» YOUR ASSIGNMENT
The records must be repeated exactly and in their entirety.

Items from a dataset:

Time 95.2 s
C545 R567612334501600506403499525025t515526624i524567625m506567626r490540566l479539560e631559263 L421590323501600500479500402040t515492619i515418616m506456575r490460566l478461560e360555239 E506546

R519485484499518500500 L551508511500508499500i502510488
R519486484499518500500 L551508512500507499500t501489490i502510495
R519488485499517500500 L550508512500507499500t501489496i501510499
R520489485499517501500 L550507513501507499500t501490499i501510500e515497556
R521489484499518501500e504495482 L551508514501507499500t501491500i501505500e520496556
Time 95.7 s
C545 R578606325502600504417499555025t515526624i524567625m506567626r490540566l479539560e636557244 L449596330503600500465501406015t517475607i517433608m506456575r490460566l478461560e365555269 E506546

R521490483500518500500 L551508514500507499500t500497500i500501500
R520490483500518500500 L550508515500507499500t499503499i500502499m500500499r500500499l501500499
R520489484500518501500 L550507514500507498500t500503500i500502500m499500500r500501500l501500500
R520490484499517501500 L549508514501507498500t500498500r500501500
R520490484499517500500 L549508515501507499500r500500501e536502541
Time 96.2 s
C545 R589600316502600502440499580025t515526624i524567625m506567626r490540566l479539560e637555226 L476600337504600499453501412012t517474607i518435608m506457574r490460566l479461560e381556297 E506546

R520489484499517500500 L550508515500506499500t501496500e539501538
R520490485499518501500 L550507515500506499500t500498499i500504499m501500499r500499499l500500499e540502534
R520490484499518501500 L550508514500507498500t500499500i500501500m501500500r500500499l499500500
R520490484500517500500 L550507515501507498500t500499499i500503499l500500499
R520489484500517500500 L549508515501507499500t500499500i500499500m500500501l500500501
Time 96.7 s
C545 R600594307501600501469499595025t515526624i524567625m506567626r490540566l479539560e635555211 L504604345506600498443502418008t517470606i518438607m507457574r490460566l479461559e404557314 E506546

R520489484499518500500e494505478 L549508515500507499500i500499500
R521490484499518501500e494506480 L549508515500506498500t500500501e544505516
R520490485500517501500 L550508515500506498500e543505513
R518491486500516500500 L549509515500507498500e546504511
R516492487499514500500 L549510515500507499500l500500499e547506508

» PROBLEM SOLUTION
Time 95.2 s
C545 R567612334501600506403499525025t515526624i524567625m506567626r490540566l479539560e631559263 L421590323501600500479500402040t515492619i515418616m506456575r490460566l478461560e360555239 E506546

R519485484499518500500 L551508511500508499500i502510488
R519486484499518500500 L551508512500507499500t501489490i502510495
R519488485499517500500 L550508512500507499500t501489496i501510499
R520489485499517501500 L550507513501507499500t501490499i501510500e515497556
R521489484499518501500e504495482 L551508514501507499500t501491500i501505500e520496556
Time 95.7 s
C545 R578606325502600504417499555025t515526624i524567625m506567626r490540566l479539560e636557244 L449596330503600500465501406015t517475607i517433608m506456575r490460566l478461560e365555269 E506546

R521490483500518500500 L551508514500507499500t500497500i500501500
R520490483500518500500 L550508515500507499500t499503499i500502499m500500499r500500499l501500499
R520489484500518501500 L550507514500507498500t500503500i500502500m499500500r500501500l501500500
R520490484499517501500 L549508514501507498500t500498500r500501500
R520490484499517500500 L549508515501507499500r500500501e536502541
Time 96.2 s
C545 R589600316502600502440499580025t515526624i524567625m506567626r490540566l479539560e637555226 L476600337504600499453501412012t517474607i518435608m506457574r490460566l479461560e381556297 E506546

R520489484499517500500 L550508515500506499500t501496500e539501538
R520490485499518501500 L550507515500506499500t500498499i500504499m501500499r500499499l500500499e540502534
R520490484499518501500 L550508514500507498500t500499500i500501500m501500500r500500499l499500500
R520490484500517500500 L550507515501507498500t500499499i500503499l500500499
R520489484500517500500 L549508515501507499500t500499500i500499500m500500501l500500501
Time 96.7 s
C545 R600594307501600501469499595025t515526624i524567625m506567626r490540566l479539560e635555211 L504604345506600498443502418008t517470606i518438607m507457574r490460566l479461559e404557314 E506546

R520489484499518500500e494505478 L549508515500507499500i500499500
R521490484499518501500e494506480 L549508515500506498500t500500501e544505516
R520490485500517501500 L550508515500506498500e543505513
R518491486500516500500 L549509515500507498500e546504511
R516492487499514500500 L549510515500507499500l500500499e547506508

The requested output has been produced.